Bir diğer söylediği de sürüm yapan kitaplardan kazanılan para ile sürüm yapmayan ve pahalı kitapların etiketi düşürülerek ayarlama yapıldığıydı. Ama onlar için asıl önemli olan kitaplarının satılabilmesi ve gerektiği kadar, akıtılan alın teri kadar değer görmesiydi.
Oradan almamız gereken –ve bu yazının tümünün size vermesi gereken ders- asıl tema, kitapların kıymetini bilmemiz gerektiği. Peki burada kıstas nedir?

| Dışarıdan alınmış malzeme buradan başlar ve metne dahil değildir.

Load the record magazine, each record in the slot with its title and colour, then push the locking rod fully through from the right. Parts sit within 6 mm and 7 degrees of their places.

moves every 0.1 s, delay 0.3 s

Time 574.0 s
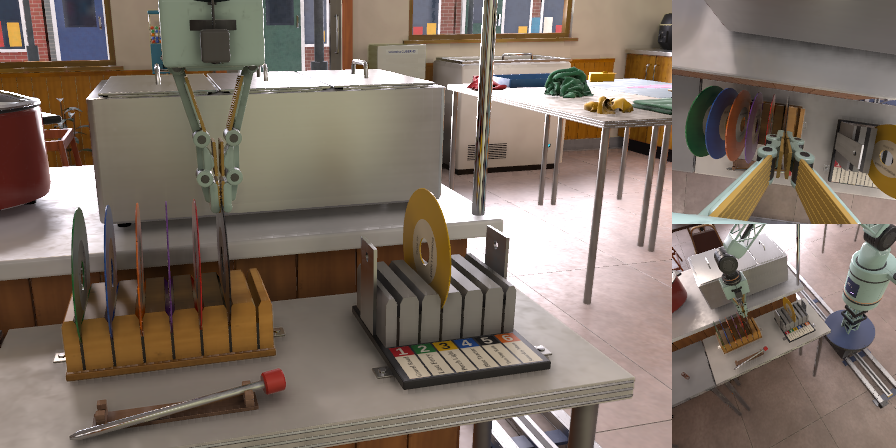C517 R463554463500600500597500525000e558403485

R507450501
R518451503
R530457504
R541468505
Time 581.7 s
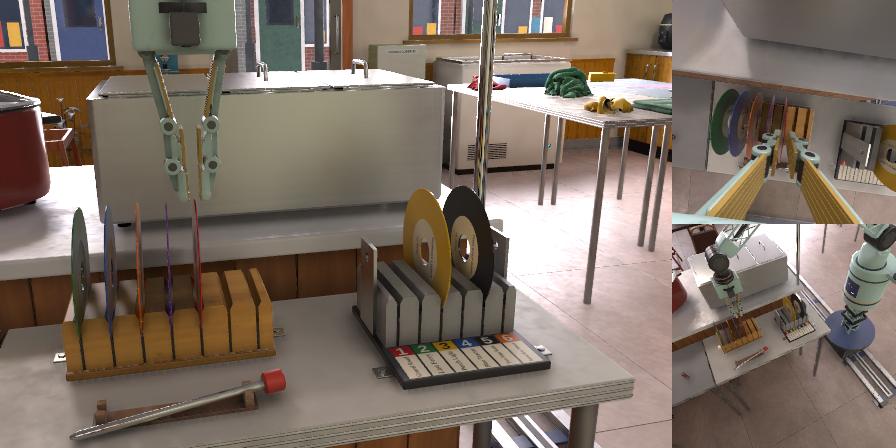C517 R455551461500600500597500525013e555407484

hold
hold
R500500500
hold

Şudur ki kitaplarımızı orijinal almamız lazım. Ofset -halk arasında korsan denilir- kitap hem bize, hem yayın evlerine zarar verir. Baskısı kalitesiz, sayfaları düzgün olmayan, düzgünlük garantisi olmayan kitaplardır ofset kitaplar. Ve ofset kitap almak sadece gelecek kitapların önünü kapatır. Bir çoğunuzun “Ama ofset kitaplar ucuz” dediğini düşünerek şöyle bir açıklama yapmak istiyorum…
Bir kitap, yasal bir kitap, alabileceğimiz anlamda satışa çıkmadan önce dağıtıcı noktalara bırakılır. Ortalama satış fiyatı belirlenir ve bize sunulacağı zaman etiketlenir.

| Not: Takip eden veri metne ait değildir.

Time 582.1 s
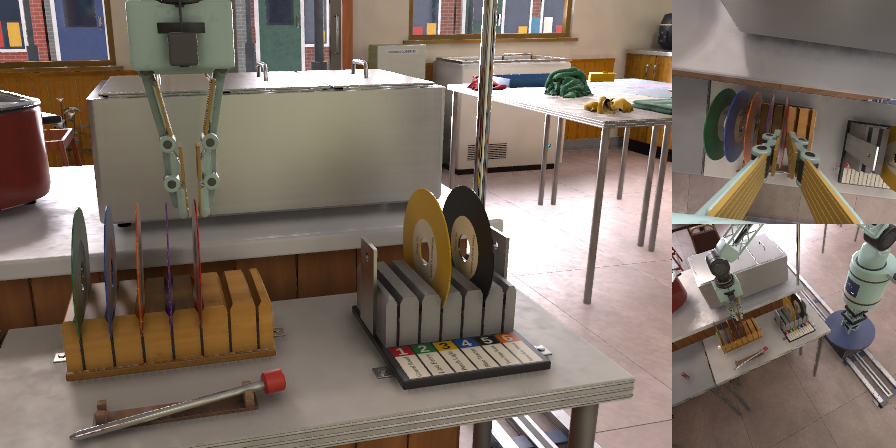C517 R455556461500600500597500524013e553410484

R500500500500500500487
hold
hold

Bu etiketin bize yansıttıkları, yazarın payı, yayın evinin payı, basım evinin payı, satıcının payı,yasal vergi ve etiket vergisidir. Ofset kitaplarda ise sadece basım evinin payı ve zorunlu ödediğimiz haraç vardır. Bu haraç ki aslında düşük maliyeti olmasına rağmen gereğinden pahalı satılarak haksız kazanç elde edilen kitapların adıdır.

Peki bu fiyatları nasıl düşürebiliriz?

Maalesef ki etiket vergisi adı altında bizden alınan ücret, ufak gibi görünse de ortalama bir okuyucu için –ki bu ayda birkaç tane kitap alan herhangi bir okuyucudur- inanılmaz bir baskıdır. Her bir kitabın vergisi, başka bir kitap olarak bize geri dönebilir. Etiket vergisini açıklamak gerekirse, devletin nefes almamızdan vergi alması gibi, kitaplar içinde zorla aldığı kim bilir kaçıncı ücrettir.

Bu ücretten kaçınmak için, yasal kitap satan yerlere yönelmemiz lazım. Yasal kitap satan ama yüksek indirim alabileceğimiz yerlere. Çünkü alacağımız bu fiş, kim bilir kaçıncı vergilerden biridir ve aslında ödememek etik olarak yanlış görünse de, yapısı itibariyle kendisi zaten etiğe aykırıdır.

Kitaplarımızı bu gibi yerlerden alarak hem daha ucuza daha çok kitap okuyabilir, hem de bir yayın evinin satışları sonucu ödemesi gereken ve bizden beklediği bütün ücretleri vermiş oluruz.

Bu gibi yerleri bulmak sizin için zorsa, kitap aldığınız yerlere böyle büyük indirimler yapan yerler olduğunu örnek göstermeyi deneyin. Ya da daha önce de söylediğim gibi bana ulaşın. Sizin için belli yerlere erişimi kolaylaştırırım, böylece sizde okuyan kitlemizi genişletip yayın evleri için –ve muhakkak ki tüm okuyucular için- daha çok Türkçe kitap çevirisine katkıda bulunmuş olursunuz.